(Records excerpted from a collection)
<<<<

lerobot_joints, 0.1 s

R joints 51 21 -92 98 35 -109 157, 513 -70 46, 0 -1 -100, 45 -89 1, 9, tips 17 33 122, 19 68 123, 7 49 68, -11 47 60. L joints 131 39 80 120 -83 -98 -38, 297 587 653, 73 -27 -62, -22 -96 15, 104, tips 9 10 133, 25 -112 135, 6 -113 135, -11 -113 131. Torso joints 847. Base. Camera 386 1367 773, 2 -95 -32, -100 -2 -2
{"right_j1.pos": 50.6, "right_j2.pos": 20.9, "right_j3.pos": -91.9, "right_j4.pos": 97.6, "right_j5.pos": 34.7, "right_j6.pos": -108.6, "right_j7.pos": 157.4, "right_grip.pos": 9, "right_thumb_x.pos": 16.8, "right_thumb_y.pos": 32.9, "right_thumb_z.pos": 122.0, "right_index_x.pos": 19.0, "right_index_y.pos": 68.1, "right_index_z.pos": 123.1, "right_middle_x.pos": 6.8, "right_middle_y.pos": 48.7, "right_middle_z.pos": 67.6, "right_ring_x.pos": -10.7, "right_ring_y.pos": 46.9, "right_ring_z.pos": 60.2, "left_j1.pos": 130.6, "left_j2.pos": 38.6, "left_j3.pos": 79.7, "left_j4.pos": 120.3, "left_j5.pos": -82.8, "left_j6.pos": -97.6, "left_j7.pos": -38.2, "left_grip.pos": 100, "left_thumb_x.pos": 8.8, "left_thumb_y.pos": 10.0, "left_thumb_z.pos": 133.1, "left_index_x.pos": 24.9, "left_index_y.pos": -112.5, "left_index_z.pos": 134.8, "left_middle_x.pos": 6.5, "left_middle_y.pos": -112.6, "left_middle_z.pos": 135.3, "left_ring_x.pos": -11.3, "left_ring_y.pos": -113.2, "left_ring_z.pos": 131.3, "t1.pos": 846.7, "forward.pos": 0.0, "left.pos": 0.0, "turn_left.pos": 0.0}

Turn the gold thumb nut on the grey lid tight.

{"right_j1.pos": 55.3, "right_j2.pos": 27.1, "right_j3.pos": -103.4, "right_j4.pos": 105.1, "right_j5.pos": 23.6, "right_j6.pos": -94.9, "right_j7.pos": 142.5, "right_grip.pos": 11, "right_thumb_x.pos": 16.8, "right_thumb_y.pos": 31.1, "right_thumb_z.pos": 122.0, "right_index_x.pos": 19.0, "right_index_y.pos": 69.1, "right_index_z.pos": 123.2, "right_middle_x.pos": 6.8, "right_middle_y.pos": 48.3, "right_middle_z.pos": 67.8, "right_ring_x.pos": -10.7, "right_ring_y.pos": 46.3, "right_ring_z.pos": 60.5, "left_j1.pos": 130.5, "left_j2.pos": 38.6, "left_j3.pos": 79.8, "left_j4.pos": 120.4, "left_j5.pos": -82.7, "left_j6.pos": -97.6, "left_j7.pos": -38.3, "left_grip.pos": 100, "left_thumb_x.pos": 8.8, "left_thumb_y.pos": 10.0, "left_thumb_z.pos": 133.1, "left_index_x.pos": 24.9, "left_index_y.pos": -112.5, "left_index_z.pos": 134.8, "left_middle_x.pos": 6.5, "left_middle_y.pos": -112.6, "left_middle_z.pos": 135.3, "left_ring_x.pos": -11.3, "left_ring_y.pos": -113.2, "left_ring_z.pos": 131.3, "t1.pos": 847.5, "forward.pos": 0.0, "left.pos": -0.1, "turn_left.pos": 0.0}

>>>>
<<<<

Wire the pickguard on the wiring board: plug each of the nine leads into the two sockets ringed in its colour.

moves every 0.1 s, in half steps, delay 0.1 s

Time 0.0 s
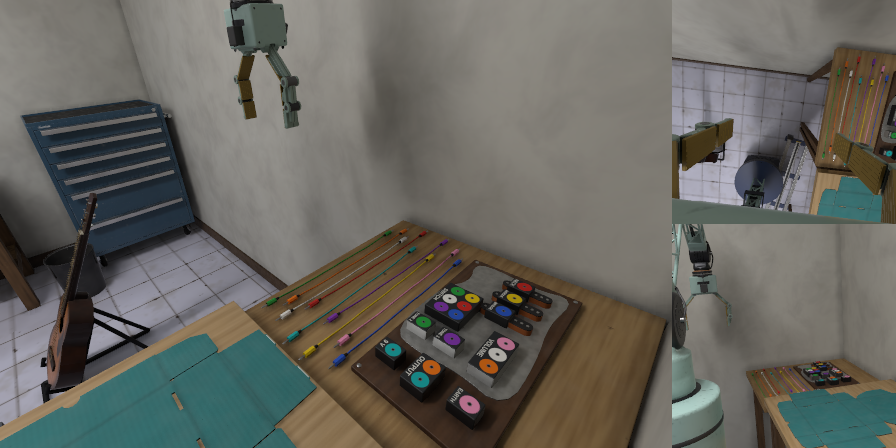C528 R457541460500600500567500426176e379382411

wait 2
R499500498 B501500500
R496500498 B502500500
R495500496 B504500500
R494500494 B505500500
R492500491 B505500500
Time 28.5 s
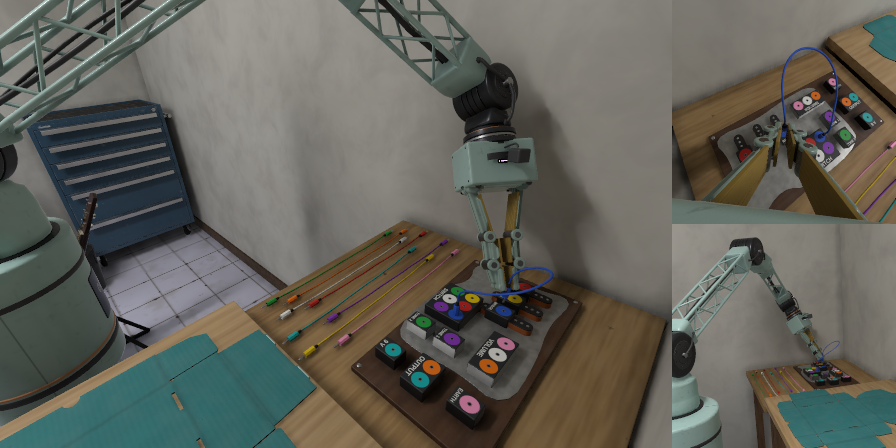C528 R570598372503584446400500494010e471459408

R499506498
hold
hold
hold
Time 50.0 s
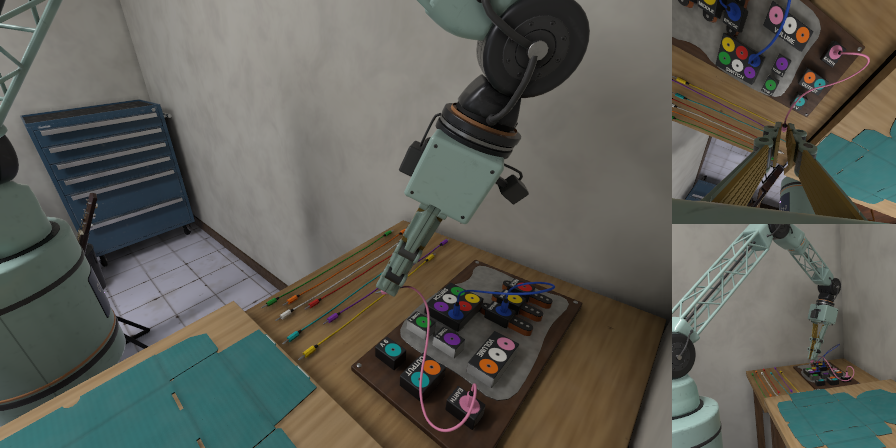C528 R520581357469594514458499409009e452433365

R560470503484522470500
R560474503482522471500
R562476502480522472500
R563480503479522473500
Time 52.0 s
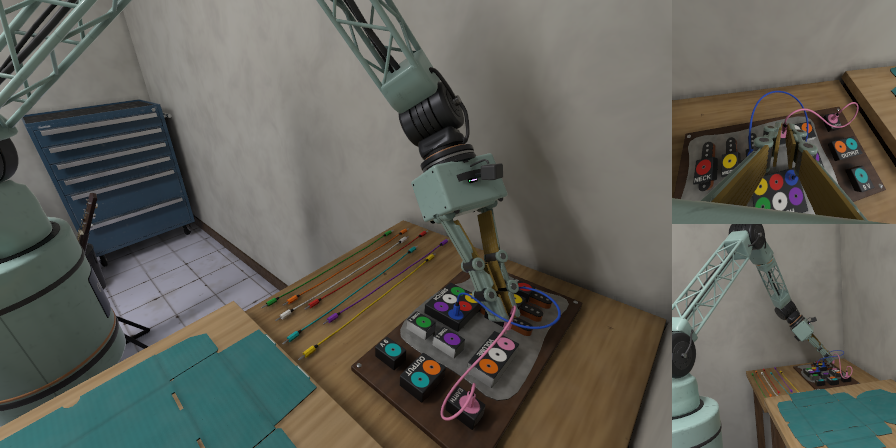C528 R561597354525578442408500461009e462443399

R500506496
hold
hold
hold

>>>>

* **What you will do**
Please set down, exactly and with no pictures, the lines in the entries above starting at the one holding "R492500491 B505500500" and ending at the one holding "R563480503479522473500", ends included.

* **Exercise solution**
R492500491 B505500500
Time 28.5 s
C528 R570598372503584446400500494010e471459408

R499506498
hold
hold
hold
Time 50.0 s
C528 R520581357469594514458499409009e452433365

R560470503484522470500
R560474503482522471500
R562476502480522472500
R563480503479522473500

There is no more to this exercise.